News article popularity signal

During the conversion of the news dataset, the conversion script counted both the number of times a news article was shown (impressions) and how many clicks it received. A high number of clicks relative to impressions indicates that the news article was generally popular. We can use this signal in our ranking. Since both clicks and impressions are attribute fields, these fields can be updated at scale with very high throughput.

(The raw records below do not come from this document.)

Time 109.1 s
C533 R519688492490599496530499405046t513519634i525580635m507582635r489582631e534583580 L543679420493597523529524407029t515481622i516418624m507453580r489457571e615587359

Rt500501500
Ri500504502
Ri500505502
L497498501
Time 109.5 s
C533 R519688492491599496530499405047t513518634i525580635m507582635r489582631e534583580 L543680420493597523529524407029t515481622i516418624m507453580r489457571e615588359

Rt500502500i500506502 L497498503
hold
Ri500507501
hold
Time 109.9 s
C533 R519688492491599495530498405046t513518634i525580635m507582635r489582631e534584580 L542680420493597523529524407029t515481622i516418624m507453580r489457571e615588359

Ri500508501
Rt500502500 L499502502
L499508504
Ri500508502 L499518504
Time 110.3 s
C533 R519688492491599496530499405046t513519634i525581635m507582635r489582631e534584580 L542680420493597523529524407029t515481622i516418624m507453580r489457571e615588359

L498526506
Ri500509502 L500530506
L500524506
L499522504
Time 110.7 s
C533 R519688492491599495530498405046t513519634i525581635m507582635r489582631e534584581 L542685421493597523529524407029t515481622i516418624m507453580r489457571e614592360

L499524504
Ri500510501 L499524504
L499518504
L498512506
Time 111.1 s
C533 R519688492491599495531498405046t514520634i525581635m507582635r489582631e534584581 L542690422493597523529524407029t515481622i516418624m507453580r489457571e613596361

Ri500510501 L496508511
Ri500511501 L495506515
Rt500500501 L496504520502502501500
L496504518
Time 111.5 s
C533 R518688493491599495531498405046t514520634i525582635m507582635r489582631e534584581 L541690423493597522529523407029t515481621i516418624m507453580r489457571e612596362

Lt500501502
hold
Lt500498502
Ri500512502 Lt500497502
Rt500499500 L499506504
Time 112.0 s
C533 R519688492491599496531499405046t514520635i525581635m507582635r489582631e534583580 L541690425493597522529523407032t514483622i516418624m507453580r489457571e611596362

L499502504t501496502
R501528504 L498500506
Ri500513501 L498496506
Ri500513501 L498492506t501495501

We can use this signal in our ranking, by including a popularity rank profile, as defined below at the bottom of schemas/news.sd. Note that rank profiles are defined outside the document block:

schema news {
    document news {
        field news_id type string {
            indexing: summary | attribute
            attribute: fast-search
        }
        field category type string {
            indexing: summary | attribute
        }
        field subcategory type string {
            indexing: summary | attribute
        }
        field title type string {
            indexing: index | summary
            index: enable-bm25
        }
        field abstract type string {
            indexing: index | summary
            index: enable-bm25
        }
        field body type string {
            indexing: index | summary
            index: enable-bm25
        }
        field url type string {
            indexing: index | summary
        }
        field date type int {
            indexing: summary | attribute
            attribute: fast-search
        }
        field clicks type int {
            indexing: summary | attribute
        }
        field impressions type int {
            indexing: summary | attribute
        }
    }

    fieldset default {
        fields: title, abstract, body
    }

    rank-profile popularity inherits default {
        function popularity() {
            expression: if (attribute(impressions) > 0, attribute(clicks) / attribute(impressions), 0)
        }
        first-phase {
            expression: nativeRank(title, abstract) + 10 * popularity
        }
    }
}
  • rank-profile popularity inherits default

    This configures Vespa to create a new rank profile named popularity, which inherits all the properties of the default rank-profile; only properties that are explicitly defined, or overridden, will differ from those of the default rank-profile.

  • first-phase

    Relevance calculations in Vespa are two-phased. The calculations done in the first phase are performed on every single document matching your query, while the second phase calculations are only done on the top n documents as determined by the calculations done in the first phase. See phased ranking.

  • function popularity()

    This sets up a function that can be called from other expressions. This function calculates the number of clicks divided by impressions for indicating popularity. However, this isn't really the best way of calculating this as an article with a low number of impressions can score high on such a value, even though uncertainty is high.

  • expression: nativeRank + 10 * popularity

    This expression is used to rank documents. Here, the default ranking expression — the nativeRank of the default fieldset — is included to make the query relevant, while the second term calls the popularity function. The weighted sum of these two terms is the final relevance for each document. Note that the weight here, 10, is set by observation. A better approach would be to learn such values using machine learning.

More information can be found in the schema reference.

Deploy the popularity rank profile:

$ vespa deploy --wait 300 my-app

Run a query:

$ vespa query -v \
  'yql=select * from news where default contains "music"' \
  'ranking=popularity' 

and find documents with high popularity values at the top. Note that we must specify the rank profile to use with the run time ranking parameter.

Conclusion

After completing this part of the tutorial, you should now have a basic understanding of how you can load data into Vespa and effectively search for content. In the next part of the tutorial, we'll start with the basics for transforming this search app into a recommendation system.